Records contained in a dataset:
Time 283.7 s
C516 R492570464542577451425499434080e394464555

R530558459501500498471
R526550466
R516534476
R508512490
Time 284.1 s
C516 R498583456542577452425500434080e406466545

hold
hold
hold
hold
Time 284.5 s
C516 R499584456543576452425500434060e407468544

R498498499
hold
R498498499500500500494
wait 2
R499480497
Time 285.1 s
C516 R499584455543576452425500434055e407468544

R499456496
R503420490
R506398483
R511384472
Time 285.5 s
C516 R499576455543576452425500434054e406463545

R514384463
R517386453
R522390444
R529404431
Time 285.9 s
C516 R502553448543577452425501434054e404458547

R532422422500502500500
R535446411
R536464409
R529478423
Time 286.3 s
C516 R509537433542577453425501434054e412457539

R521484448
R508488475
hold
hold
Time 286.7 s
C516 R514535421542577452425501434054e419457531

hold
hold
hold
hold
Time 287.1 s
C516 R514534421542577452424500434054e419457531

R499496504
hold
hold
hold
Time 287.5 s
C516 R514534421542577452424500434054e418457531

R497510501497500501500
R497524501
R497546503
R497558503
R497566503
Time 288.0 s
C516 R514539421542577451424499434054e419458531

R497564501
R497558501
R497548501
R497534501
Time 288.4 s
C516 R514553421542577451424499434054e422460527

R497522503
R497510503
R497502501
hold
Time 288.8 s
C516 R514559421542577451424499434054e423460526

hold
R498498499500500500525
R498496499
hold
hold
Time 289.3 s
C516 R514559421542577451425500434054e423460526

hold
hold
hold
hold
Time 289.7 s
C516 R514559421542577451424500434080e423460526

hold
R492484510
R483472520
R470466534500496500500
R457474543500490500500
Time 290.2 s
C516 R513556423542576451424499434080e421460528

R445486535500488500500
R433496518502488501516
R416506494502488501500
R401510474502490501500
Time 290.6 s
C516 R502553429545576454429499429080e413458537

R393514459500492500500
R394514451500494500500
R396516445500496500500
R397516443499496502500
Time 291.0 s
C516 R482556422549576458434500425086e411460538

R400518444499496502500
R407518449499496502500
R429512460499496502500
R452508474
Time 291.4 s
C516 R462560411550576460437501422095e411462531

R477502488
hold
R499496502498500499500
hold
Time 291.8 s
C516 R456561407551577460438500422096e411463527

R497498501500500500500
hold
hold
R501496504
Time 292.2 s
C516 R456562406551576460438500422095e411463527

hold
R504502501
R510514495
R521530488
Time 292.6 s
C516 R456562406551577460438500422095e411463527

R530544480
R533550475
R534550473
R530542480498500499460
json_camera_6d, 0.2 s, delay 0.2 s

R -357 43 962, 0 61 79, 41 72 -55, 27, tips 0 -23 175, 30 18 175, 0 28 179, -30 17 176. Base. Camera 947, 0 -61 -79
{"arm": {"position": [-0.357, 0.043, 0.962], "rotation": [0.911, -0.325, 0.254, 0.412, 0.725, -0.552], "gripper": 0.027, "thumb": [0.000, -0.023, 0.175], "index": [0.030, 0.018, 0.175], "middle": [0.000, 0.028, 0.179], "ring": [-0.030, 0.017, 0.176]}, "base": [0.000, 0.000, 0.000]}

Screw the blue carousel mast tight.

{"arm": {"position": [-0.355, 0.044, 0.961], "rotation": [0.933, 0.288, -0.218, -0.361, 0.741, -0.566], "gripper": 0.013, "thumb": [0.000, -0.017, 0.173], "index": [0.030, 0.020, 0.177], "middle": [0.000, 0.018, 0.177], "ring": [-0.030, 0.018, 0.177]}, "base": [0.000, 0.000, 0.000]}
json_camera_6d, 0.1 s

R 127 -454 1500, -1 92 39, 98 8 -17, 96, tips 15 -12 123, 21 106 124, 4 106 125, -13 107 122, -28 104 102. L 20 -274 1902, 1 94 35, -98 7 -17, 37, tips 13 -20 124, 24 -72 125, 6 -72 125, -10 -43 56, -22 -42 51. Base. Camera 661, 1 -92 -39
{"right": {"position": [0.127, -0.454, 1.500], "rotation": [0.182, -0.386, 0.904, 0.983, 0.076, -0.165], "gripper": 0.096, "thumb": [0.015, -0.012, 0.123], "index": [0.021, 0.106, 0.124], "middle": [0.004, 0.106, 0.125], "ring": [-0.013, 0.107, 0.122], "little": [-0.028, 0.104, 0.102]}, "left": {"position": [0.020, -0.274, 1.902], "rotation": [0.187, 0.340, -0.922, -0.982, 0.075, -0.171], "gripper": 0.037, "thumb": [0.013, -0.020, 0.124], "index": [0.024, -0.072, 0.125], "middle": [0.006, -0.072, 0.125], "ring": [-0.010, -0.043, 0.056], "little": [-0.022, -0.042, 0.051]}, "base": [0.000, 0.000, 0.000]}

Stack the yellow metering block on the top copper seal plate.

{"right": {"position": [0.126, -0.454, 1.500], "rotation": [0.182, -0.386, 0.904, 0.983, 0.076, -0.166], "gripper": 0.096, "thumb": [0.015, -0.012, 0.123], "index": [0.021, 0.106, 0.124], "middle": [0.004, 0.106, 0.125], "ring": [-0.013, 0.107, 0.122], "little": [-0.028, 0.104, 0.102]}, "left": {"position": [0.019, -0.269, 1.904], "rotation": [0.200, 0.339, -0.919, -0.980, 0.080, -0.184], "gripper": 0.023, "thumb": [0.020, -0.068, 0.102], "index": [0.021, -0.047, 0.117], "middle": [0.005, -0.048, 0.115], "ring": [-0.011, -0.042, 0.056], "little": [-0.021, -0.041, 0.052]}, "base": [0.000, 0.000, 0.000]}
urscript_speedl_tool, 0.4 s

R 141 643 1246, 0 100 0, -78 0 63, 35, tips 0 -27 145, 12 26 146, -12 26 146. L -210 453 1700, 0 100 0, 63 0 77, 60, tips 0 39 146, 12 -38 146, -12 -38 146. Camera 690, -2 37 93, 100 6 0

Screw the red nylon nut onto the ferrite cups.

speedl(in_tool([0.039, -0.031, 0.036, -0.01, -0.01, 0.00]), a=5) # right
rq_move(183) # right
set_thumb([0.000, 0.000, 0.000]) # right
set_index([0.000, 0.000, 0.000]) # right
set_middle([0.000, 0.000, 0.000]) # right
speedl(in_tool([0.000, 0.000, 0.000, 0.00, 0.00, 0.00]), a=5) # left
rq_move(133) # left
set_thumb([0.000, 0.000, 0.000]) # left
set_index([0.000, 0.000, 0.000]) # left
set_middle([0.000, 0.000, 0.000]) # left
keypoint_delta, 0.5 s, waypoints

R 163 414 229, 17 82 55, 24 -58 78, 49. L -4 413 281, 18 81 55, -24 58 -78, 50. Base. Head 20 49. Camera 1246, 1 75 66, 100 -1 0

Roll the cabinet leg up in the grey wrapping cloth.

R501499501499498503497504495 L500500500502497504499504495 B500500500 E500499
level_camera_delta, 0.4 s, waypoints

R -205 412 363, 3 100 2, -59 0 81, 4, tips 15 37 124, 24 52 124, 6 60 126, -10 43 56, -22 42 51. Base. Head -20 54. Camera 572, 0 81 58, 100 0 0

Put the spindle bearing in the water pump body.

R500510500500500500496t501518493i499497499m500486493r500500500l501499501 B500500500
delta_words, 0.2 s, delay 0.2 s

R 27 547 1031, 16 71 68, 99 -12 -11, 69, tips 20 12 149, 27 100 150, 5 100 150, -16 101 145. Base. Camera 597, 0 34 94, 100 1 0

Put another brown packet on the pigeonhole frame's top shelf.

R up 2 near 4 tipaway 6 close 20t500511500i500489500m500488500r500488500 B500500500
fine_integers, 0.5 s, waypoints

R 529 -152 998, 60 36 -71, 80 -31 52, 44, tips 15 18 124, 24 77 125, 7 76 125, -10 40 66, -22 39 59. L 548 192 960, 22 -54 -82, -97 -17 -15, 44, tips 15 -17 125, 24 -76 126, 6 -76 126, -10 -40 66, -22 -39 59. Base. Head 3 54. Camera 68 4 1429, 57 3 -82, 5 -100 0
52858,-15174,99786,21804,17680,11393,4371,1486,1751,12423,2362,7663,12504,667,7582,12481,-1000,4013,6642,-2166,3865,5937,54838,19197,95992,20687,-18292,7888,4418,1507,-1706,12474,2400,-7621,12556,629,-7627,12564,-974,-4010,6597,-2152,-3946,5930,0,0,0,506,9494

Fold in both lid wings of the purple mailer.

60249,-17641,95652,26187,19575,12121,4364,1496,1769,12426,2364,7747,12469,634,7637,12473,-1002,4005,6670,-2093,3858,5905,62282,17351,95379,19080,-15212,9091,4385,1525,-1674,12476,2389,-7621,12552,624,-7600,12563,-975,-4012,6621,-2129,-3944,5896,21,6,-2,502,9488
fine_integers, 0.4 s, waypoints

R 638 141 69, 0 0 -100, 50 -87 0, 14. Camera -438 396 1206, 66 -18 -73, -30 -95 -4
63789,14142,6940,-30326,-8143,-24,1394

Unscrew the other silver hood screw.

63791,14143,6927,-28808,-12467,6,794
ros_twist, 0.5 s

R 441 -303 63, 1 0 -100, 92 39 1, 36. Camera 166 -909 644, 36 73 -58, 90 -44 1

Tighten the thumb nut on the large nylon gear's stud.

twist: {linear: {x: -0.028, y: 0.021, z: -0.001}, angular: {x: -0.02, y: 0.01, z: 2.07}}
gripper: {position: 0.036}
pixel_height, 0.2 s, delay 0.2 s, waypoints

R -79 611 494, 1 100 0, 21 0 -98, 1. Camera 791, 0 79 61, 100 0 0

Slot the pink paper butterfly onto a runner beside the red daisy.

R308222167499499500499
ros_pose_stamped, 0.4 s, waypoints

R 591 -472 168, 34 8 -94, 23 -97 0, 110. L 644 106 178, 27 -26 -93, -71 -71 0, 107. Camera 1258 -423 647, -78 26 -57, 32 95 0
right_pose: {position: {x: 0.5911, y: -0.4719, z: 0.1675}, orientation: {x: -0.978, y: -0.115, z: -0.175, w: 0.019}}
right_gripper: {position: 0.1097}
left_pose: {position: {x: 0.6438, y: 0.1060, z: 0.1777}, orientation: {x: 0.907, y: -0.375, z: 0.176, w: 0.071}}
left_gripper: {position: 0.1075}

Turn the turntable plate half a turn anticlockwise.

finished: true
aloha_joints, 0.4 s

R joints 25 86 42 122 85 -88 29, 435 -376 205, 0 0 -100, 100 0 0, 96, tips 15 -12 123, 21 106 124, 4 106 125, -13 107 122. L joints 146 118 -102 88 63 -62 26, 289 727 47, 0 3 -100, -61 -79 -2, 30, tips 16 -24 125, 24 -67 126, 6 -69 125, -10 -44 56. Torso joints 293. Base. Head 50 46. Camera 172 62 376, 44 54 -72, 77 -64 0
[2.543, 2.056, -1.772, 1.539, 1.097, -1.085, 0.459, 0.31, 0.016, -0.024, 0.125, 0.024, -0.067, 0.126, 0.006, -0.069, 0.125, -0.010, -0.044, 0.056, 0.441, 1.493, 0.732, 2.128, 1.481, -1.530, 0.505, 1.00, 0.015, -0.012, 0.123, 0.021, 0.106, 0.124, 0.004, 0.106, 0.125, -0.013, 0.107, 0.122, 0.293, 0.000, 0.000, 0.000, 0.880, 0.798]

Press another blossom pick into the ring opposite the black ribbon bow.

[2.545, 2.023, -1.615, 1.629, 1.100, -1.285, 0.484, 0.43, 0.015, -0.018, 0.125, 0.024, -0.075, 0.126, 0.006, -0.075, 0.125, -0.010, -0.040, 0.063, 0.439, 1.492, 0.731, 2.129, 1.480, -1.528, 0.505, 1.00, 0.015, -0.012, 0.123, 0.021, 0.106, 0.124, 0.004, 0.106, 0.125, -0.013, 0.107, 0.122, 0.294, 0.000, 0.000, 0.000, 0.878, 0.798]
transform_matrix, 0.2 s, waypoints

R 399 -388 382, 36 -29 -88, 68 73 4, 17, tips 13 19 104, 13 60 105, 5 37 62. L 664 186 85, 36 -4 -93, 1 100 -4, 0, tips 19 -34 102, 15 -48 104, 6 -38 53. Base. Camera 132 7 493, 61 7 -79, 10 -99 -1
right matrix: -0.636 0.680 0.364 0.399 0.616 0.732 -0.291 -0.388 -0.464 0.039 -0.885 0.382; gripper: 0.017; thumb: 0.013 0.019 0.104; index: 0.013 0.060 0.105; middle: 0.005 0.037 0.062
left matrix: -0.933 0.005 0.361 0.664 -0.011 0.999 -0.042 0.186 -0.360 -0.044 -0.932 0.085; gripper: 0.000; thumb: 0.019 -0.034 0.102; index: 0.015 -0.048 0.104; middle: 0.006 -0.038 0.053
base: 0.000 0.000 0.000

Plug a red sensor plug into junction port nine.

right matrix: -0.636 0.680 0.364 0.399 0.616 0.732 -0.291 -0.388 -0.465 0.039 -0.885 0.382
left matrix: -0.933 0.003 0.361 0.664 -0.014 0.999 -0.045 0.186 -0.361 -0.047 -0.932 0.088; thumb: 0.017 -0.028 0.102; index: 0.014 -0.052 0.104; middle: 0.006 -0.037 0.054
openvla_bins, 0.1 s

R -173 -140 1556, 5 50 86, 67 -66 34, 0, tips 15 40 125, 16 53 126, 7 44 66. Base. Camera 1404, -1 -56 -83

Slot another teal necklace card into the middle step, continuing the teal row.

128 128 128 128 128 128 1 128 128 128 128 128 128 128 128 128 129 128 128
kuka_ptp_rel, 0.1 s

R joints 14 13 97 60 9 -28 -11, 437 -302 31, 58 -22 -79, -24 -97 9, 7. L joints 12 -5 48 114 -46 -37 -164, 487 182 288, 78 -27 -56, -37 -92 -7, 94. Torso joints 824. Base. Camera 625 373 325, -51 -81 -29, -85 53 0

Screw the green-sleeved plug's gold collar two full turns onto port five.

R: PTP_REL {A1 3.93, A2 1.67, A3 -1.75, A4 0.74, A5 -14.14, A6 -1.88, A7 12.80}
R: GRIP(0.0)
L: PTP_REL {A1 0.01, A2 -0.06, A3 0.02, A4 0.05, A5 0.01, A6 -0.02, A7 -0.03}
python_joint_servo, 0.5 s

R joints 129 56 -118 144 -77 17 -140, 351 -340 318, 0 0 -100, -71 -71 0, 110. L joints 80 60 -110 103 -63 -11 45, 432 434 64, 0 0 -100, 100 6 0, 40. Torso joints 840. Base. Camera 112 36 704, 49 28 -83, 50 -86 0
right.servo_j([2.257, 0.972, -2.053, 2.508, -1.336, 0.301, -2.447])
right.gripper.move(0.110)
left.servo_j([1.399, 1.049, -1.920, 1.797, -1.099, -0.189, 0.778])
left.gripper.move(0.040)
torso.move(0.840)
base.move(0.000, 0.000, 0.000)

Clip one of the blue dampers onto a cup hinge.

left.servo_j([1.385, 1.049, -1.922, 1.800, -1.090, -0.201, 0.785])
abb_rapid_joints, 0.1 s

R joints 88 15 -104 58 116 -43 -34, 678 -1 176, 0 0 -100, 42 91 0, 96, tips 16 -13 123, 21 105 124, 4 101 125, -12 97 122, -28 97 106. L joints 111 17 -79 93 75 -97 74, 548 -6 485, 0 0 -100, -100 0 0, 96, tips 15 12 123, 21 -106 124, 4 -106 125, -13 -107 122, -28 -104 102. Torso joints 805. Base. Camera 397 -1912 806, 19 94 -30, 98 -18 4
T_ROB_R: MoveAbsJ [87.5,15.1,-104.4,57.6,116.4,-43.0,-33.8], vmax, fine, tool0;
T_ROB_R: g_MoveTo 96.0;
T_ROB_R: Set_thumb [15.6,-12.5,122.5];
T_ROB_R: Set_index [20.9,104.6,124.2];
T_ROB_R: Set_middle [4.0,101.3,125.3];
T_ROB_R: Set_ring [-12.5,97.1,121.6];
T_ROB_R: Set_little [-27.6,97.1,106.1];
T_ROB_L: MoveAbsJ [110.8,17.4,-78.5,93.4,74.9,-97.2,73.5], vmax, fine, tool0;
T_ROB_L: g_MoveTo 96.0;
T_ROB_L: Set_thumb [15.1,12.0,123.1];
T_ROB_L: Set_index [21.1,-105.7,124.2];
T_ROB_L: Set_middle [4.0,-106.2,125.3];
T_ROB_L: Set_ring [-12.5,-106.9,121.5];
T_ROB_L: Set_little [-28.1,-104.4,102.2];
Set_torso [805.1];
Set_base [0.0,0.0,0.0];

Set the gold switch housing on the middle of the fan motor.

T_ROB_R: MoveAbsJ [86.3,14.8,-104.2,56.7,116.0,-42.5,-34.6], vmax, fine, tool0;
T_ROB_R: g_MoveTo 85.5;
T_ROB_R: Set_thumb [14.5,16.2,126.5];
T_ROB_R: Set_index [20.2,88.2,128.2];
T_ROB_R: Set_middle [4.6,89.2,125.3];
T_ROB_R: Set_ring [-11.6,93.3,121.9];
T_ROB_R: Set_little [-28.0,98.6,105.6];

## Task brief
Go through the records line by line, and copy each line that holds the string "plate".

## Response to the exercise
Stack the yellow metering block on the top copper seal plate.
Turn the turntable plate half a turn anticlockwise.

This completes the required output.